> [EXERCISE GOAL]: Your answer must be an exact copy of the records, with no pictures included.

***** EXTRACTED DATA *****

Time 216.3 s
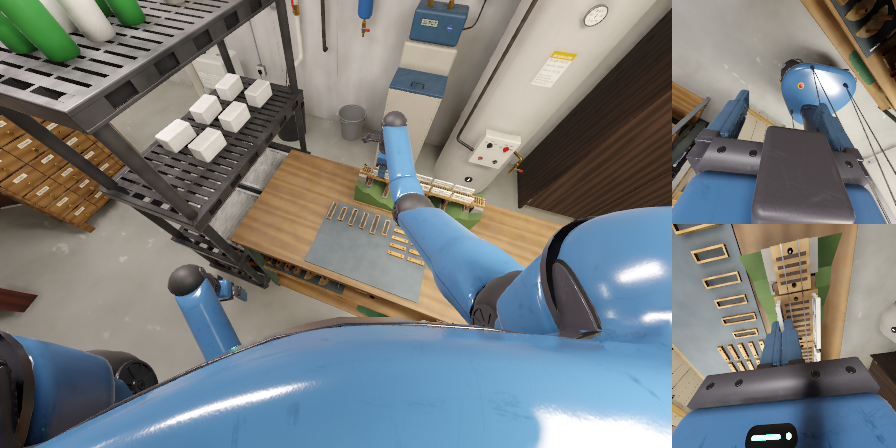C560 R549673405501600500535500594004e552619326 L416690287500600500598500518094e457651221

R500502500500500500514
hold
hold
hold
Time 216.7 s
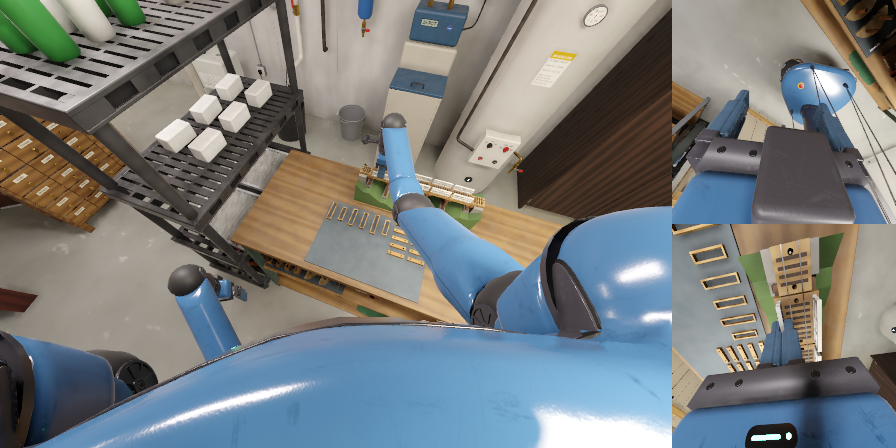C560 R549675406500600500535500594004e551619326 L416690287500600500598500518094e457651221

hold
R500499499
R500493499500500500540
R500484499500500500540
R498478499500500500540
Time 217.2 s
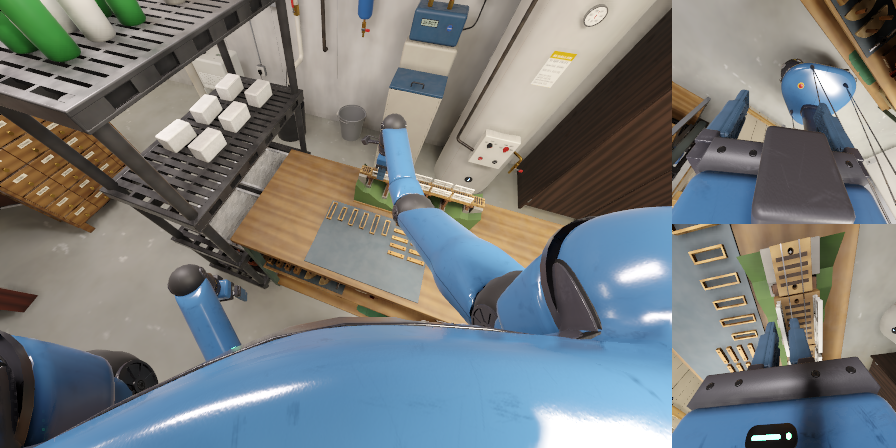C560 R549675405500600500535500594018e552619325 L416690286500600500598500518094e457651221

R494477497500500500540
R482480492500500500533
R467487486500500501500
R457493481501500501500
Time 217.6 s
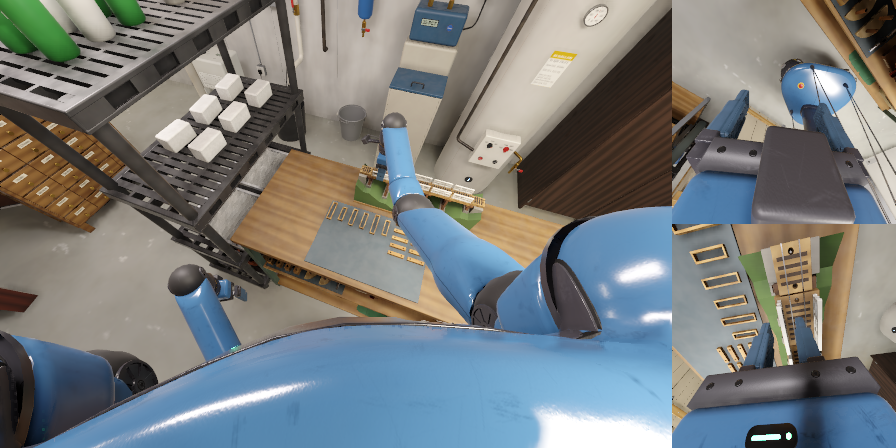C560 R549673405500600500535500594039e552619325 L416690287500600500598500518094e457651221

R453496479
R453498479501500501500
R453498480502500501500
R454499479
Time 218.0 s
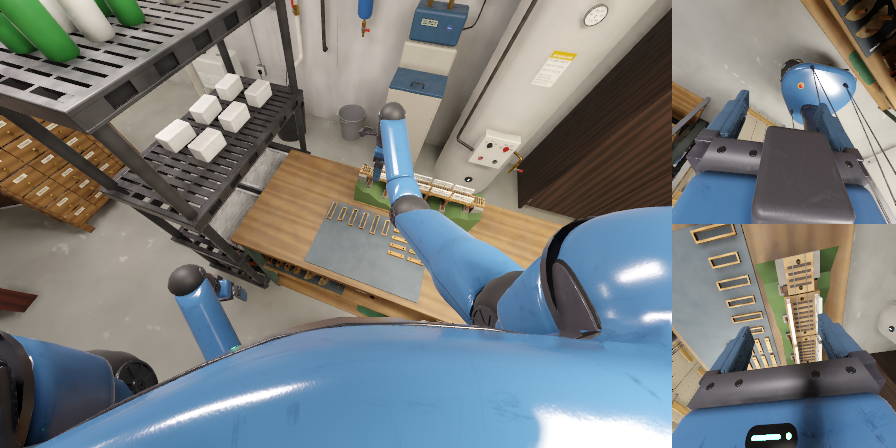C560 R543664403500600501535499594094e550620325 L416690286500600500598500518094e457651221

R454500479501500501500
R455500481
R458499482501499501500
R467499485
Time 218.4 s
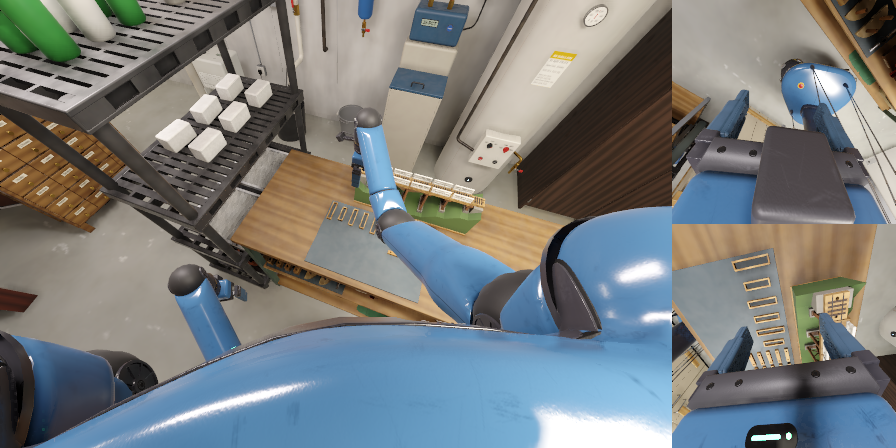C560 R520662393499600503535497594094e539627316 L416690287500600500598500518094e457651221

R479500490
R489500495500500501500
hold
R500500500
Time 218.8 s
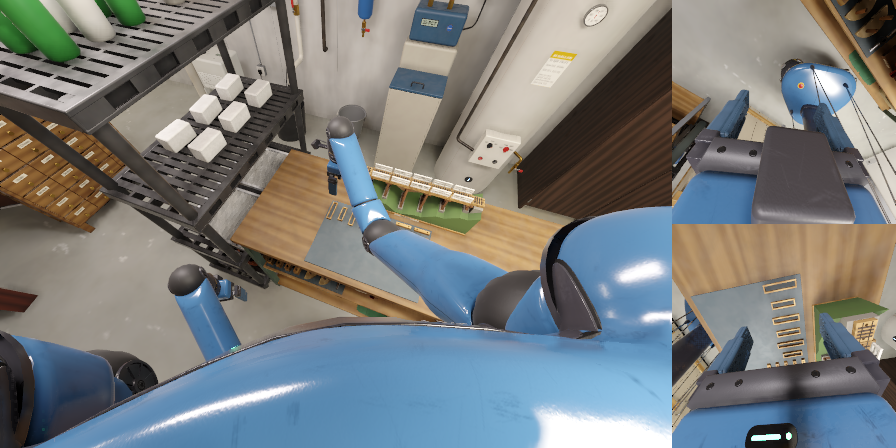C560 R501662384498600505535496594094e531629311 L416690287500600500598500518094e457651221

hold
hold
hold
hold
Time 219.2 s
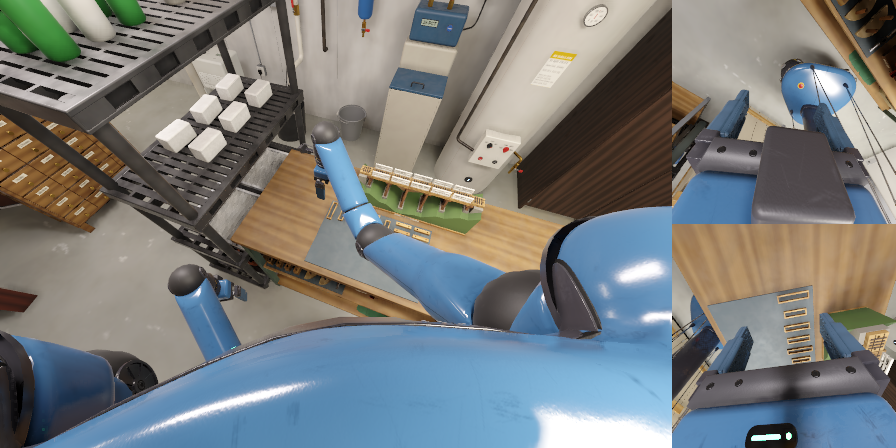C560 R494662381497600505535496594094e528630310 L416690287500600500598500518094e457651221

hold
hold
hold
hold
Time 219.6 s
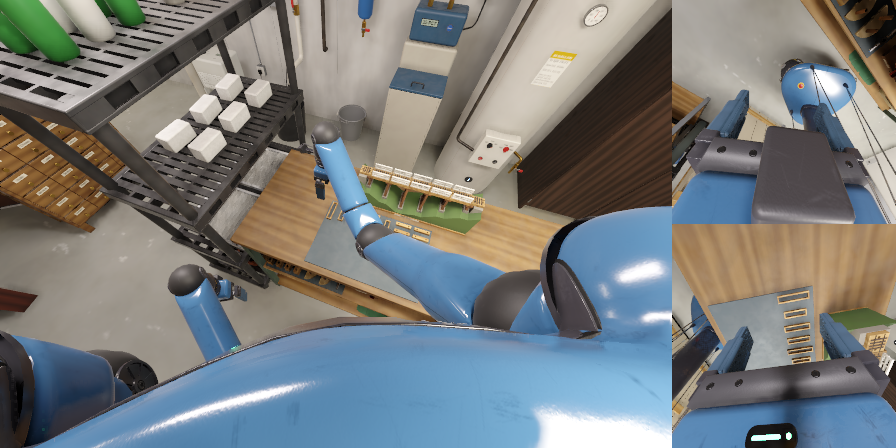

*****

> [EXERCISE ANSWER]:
Time 216.3 s
C560 R549673405501600500535500594004e552619326 L416690287500600500598500518094e457651221

R500502500500500500514
hold
hold
hold
Time 216.7 s
C560 R549675406500600500535500594004e551619326 L416690287500600500598500518094e457651221

hold
R500499499
R500493499500500500540
R500484499500500500540
R498478499500500500540
Time 217.2 s
C560 R549675405500600500535500594018e552619325 L416690286500600500598500518094e457651221

R494477497500500500540
R482480492500500500533
R467487486500500501500
R457493481501500501500
Time 217.6 s
C560 R549673405500600500535500594039e552619325 L416690287500600500598500518094e457651221

R453496479
R453498479501500501500
R453498480502500501500
R454499479
Time 218.0 s
C560 R543664403500600501535499594094e550620325 L416690286500600500598500518094e457651221

R454500479501500501500
R455500481
R458499482501499501500
R467499485
Time 218.4 s
C560 R520662393499600503535497594094e539627316 L416690287500600500598500518094e457651221

R479500490
R489500495500500501500
hold
R500500500
Time 218.8 s
C560 R501662384498600505535496594094e531629311 L416690287500600500598500518094e457651221

hold
hold
hold
hold
Time 219.2 s
C560 R494662381497600505535496594094e528630310 L416690287500600500598500518094e457651221

hold
hold
hold
hold
Time 219.6 s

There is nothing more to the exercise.